Ponto prévio: sim, nas democracias, o povo é soberano. E uma boa parte do povo anda com medo do futuro (e dos “outros”) um pouco por todo o lado.
No quartel-general do partido SPD em Potsdam, Alemanha, ontem ao final do dia respirou-se de alívio. Muitas sondagens davam como possível uma vitória do AfD, de extrema-direita, no estado de Brandenburgo mas isso não veio a confirmar-se. Mesmo em termos simbólicos esse teria sido um momento muito marcante não só para a Alemanha mas para toda a União Europeia.
Foi em Potsdam que, entre 17 de julho e 2 de agosto de 1945, se definiu a ordem mundial pós-guerra. Estaline, Harry Truman e Churchill (substituído a meio pelo trabalhista Clement Attlee, que entretanto venceu as eleições em Inglaterra) encontraram-se ali para, na Conferência de Potsdam, construírem sobre as ruínas do imperialismo nazi. Brandenburgo é o estado que rodeia a capital da Alemanha, Berlim, fez parte da RDA e desde a reunificação, em 1990, foi sempre governado pelos sociais-democratas do SPD. Nas eleições deste domingo a vitória foi tangencial: o partido do chanceler Olaf Scholz teve 30,9% dos votos e o AfD 29,2%. Ambos aumentaram em relação às eleições de 2019 e cantaram vitória (os líderes do partido de extrema-direita falaram de um “enorme sucesso”). As eleições foram muito participadas (há cinco anos votaram 61% dos eleitores e agora 73%) e o voto útil parece ter tido um papel muito importante nos resultados finais. Segundo a agência Reuters, cerca de três quartos dos que votaram no SPD não o fizeram com grande convicção mas sim com o objetivo de afastar a AfD do primeiro lugar. Recorde-se que no início deste mês, a AfD venceu mesmo as eleições estaduais na Turíngia e ficou em segundo na Saxónia. As próximas eleições gerais no país mais populoso e com a economia mais forte da União Europeia estão marcadas para o final de setembro de 2025.

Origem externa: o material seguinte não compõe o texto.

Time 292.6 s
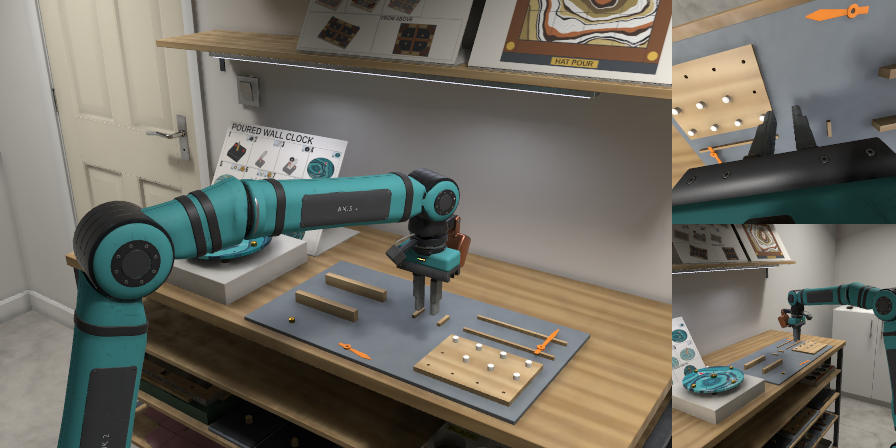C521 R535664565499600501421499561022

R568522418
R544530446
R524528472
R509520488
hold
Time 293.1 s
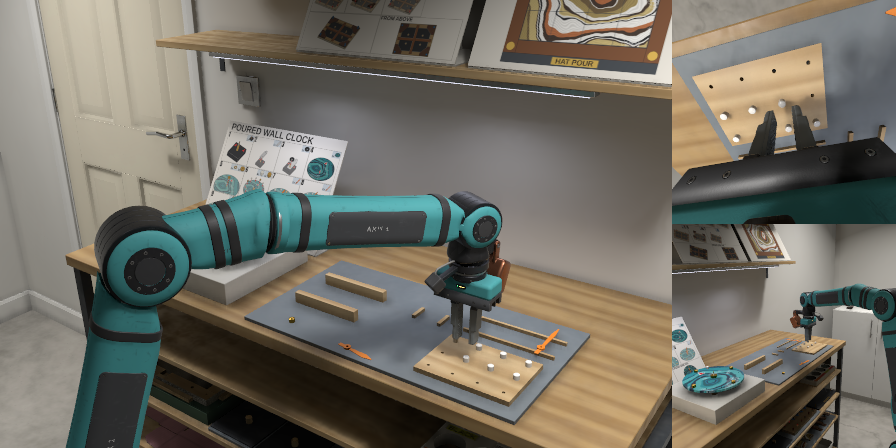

Um pouco por todo o mundo democrático há um tema que tem um grande impacto nos resultados eleitorais e na subida dos partidos populistas conservadores e de extrema-direita: a imigração. Esse é, aliás, um dos assuntos sempre presentes na renhida campanha eleitoral que opõe, nos EUA, Kamala Harris e Donald Trump (que aposta forte na retórica anti-imigração).
Para não cairmos num mundo de nacionalismos fechados, hostis e egoístas – num momento em que na ONU se fala de “multilateralismo” e de uma “Pacto para o Futuro” – a integração social e económica dos imigrantes é um dos grandes desafios do nosso tempo. Também em Portugal, onde, como nunca antes, se levantam vozes contra a “imigração excessiva” (esse é mesmo o mote de uma “manifestação contra a imigração descontrolada e a insegurança nas ruas” convocada pelo Chega para o próximo sábado, 28, em Lisboa).
No recentemente divulgado Relatório de Migrações e Asilo 2023 (feito pela AIMA, Agência para a Integração, Migrações e Asilo) dava-se conta de que têm autorização de residência em Portugal 1 044 606 cidadãos estrangeiros (um aumento de 33,6% em comparação com 2022). E um estudo recente da Faculdade de Economia da Universidade do Porto afirmava que é preciso que esse número aumente ainda mais nos próximos anos para garantir o crescimento da economia nacional, contrariando a ideia de que os imigrantes “empurram os nacionais para fora do mercado de trabalho” e sublinhando que “uma economia mais dinâmica e um maior nível de vida pressupõem que Portugal se organize para acolher um fluxo ainda maior de imigrantes no futuro de forma controlada.” O grande desafio é mesmo dar condições dignas de vida aos que chegam a Portugal para trabalhar (e aí, a habitação é um dos grandes problemas). Sem medos injustificados e com esperança no futuro de todos.